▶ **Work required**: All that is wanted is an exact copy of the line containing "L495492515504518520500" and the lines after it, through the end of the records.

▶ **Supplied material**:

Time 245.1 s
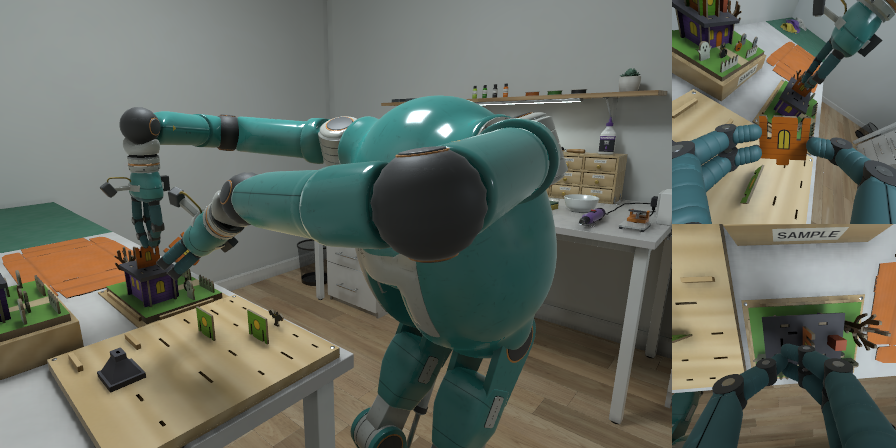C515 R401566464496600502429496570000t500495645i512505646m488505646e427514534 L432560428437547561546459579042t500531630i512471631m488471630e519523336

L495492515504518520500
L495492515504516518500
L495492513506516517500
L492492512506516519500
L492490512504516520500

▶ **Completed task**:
L495492515504518520500
L495492515504516518500
L495492513506516517500
L492492512506516519500
L492490512504516520500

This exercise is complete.